Ignoring the lens resolution you'd need for a near 1 to 1 rendering at that size, any hand movement or misalignment would also be catastrophic.

That sounds like a crazy dream until we get to sensor in the peta pixel range ?

https://www.researchgate.net/figure/CD-DVD-Blu-ray-disc-data...

https://letmaik.github.io/pixelpitch/

No comments yet

schoen · 8h ago
I don't think so.

The total data on a CD-ROM including the error correcting redundancy exceeds 800 MB, or 6.4 Gb.

If you could imagine getting 1 bit from the optical disc per pixel (which is way too optimistic physically), you would need a 6 gigapixel camera focused super-precisely at the disc surface.

Looking at the problem from a different angle, Wikipedia says the features that store the data on the disc surface are about 800 nm (or about a micrometer) long. So to photograph them, you'd want to have pixels ideally smaller than a micrometer on each side. It's easy to check that an ordinary camera isn't achieving that kind of resolution without adding on external magnifying equipment.

jackweirdy · 8h ago
Does it have to be one photo?

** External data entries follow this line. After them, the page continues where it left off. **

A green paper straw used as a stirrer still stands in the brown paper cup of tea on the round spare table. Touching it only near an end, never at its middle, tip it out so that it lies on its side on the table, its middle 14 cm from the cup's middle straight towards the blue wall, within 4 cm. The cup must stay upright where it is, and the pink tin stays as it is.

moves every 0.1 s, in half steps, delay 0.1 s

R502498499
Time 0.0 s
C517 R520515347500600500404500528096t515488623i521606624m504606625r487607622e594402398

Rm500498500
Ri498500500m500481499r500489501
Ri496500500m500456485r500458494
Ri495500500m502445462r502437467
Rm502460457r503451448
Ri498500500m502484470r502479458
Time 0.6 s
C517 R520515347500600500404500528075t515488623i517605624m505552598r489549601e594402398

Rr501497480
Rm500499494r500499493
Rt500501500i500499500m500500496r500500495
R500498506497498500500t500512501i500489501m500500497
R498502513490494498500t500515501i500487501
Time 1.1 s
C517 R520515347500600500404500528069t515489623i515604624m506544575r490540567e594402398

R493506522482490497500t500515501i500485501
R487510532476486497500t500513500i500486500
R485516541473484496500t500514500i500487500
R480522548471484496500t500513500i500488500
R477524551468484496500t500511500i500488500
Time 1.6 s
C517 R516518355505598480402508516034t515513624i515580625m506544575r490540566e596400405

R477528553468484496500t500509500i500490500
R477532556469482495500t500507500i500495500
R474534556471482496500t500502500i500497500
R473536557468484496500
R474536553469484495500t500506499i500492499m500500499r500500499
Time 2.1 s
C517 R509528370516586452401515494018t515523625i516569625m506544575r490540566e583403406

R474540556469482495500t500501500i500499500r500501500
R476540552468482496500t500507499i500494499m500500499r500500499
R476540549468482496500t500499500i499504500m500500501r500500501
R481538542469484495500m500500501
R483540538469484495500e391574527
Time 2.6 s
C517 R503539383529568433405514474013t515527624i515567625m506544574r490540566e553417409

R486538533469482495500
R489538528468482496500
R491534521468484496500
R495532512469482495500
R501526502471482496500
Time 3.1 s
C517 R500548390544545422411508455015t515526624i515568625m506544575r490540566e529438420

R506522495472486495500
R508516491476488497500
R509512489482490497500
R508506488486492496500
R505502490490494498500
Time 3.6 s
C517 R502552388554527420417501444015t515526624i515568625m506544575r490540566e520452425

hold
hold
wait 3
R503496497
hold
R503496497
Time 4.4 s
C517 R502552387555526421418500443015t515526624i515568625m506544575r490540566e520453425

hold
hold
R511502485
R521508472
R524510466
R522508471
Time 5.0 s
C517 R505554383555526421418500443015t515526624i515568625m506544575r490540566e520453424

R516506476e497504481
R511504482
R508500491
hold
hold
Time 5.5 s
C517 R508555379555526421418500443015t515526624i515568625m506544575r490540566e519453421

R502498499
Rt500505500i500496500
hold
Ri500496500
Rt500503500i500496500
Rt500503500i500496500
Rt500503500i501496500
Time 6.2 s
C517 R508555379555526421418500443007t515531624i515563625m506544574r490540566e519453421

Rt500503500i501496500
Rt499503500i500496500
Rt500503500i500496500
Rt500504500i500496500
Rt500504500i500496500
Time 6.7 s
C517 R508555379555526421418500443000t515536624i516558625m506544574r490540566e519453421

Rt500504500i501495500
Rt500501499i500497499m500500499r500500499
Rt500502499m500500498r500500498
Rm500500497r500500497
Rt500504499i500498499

If you reproduced a spinning drive but with the camera positioned to see half of the spinning disc, I wonder if it could capture the "stream" of pixels in one arc of the spinning disc
schoen · 8h ago
You would still need some significant magnification. And there might also be a measurement latency issue if the disc is in motion (the camera CCD might not be fast enough to capture the image before it rotates away).

The optics of a CD-ROM drive are optimized for something pretty different than the optics of a camera. But if you made enough tweaks and adaptations, sure, the data is ultimately there and can be captured by a different kind of sensor than the one it was designed for. It would be a cool project.

I'm mostly just pointing out that adapting your camera to successfully capture billions of sub-micrometer features isn't that trivial.

easyThrowaway · 7h ago
I can't find the link, but there was a Stackoverflow question about ripping a cdrom by using a flatbed scanner, the conclusion was that the scanner would've required 2-3X the DPI currently available on a commercial device to correctly parse the gaps, given that a cdrom laser size is roughly 800nm.

On the other hand I'm still puzzled why there are no homebrew projects for a dumb dumping device that simply reads all the data on a cdrom, error correction, subchannels completely raw. There are a lot of CDs with a very weird data structure (Console Games, Early Copy Protected pc games, AKAI sample discs, some Hybrid Macintosh discs, in other words anything not using the iso9660 standard) which are at risk of Disc Rot[1], and simply storing them as Iso or Bin/Cue files (including proprietary variants like Alcohol 120%/Daemon Tools mdf files) is basically useless both for archival and real world usage purposes.

[1]https://en.wikipedia.org/wiki/Disc_rot

ralferoo · 4h ago
> On the other hand I'm still puzzled why there are no homebrew projects for a dumb dumping device that simply reads all the data on a cdrom, error correction, subchannels completely raw.

I think you'd have to write a custom firmware for one specific drive for that. That information is simply not exposed outside the device itself on standard drives, which is what makes it effective for copy protection.

lathiat · 2h ago
I'd say this project is the closest: https://github.com/superg/redumper

But is not a true raw dump like we see in a bunch of other media preservation projects.